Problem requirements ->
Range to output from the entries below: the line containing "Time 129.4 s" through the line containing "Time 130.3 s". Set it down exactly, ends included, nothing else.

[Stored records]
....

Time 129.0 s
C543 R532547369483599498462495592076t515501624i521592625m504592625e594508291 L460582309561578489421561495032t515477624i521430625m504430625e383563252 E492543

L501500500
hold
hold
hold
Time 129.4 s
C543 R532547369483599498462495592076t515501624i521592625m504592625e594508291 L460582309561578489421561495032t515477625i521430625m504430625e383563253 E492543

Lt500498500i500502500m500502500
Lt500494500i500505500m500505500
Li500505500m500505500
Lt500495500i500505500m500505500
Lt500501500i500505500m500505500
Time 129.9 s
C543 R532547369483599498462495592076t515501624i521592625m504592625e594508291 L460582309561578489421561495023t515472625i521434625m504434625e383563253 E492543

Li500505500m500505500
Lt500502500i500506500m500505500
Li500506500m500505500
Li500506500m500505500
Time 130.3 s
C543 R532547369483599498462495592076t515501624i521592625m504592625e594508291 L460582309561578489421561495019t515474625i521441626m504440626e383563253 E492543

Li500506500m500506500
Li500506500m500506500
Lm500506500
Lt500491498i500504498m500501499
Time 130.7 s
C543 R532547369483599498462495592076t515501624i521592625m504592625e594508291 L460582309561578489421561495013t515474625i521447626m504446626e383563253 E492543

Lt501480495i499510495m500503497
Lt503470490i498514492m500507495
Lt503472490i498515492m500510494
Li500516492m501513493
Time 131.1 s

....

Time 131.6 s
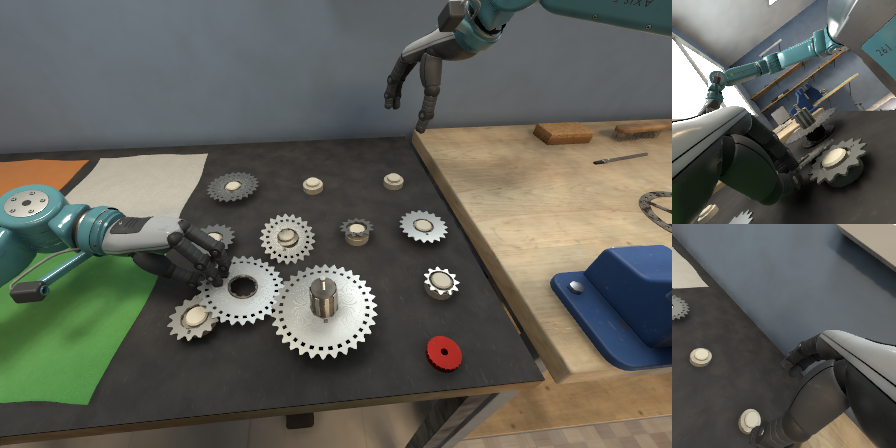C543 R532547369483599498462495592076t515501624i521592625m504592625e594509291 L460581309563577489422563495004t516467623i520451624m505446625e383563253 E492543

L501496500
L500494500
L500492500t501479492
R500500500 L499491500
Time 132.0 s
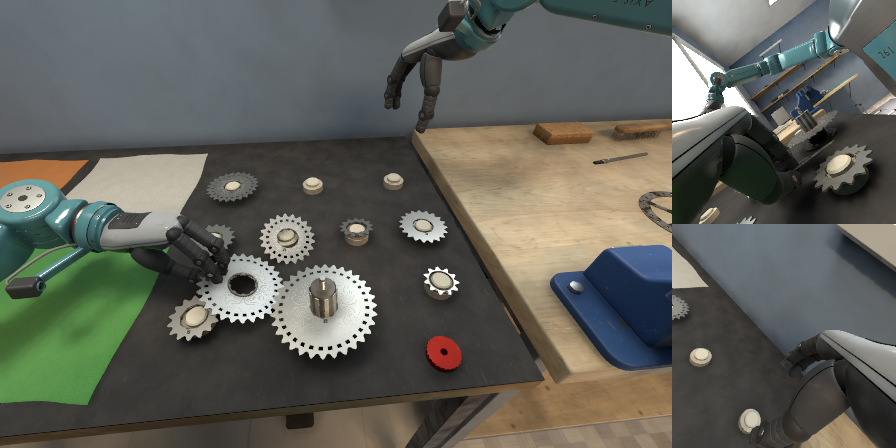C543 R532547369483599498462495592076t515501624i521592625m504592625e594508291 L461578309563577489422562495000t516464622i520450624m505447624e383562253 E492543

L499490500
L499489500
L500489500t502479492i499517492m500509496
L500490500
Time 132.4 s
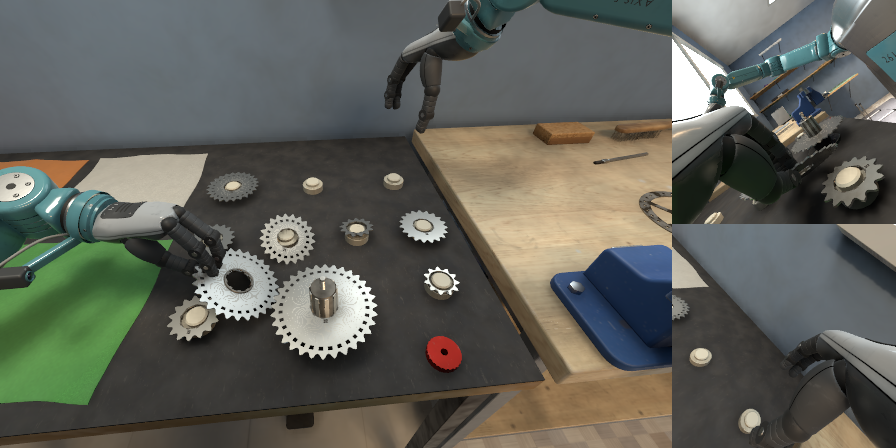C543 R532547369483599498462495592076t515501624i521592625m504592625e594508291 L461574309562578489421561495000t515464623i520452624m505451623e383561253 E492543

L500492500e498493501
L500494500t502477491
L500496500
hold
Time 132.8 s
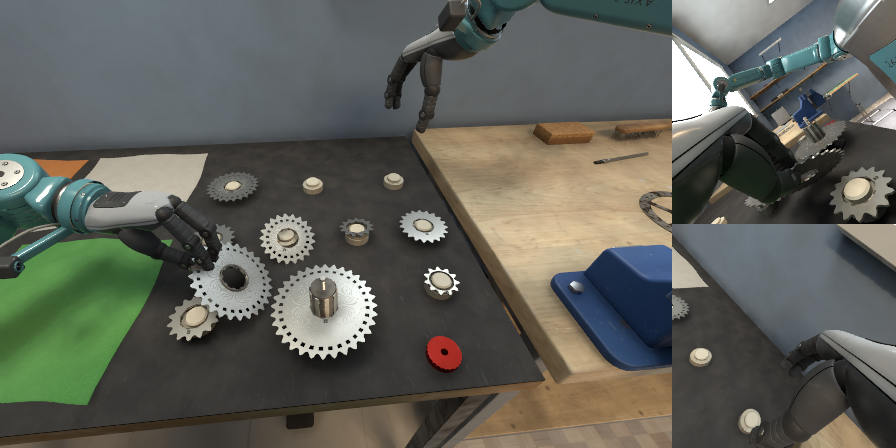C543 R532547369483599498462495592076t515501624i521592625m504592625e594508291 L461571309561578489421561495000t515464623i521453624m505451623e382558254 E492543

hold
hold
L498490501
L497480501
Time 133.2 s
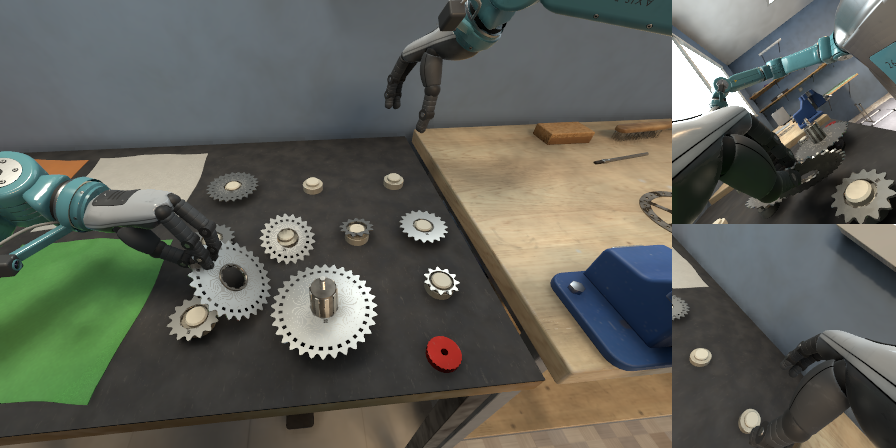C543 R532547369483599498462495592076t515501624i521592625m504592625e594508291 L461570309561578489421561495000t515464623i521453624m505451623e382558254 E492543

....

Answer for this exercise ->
Time 129.4 s
C543 R532547369483599498462495592076t515501624i521592625m504592625e594508291 L460582309561578489421561495032t515477625i521430625m504430625e383563253 E492543

Lt500498500i500502500m500502500
Lt500494500i500505500m500505500
Li500505500m500505500
Lt500495500i500505500m500505500
Lt500501500i500505500m500505500
Time 129.9 s
C543 R532547369483599498462495592076t515501624i521592625m504592625e594508291 L460582309561578489421561495023t515472625i521434625m504434625e383563253 E492543

Li500505500m500505500
Lt500502500i500506500m500505500
Li500506500m500505500
Li500506500m500505500
Time 130.3 s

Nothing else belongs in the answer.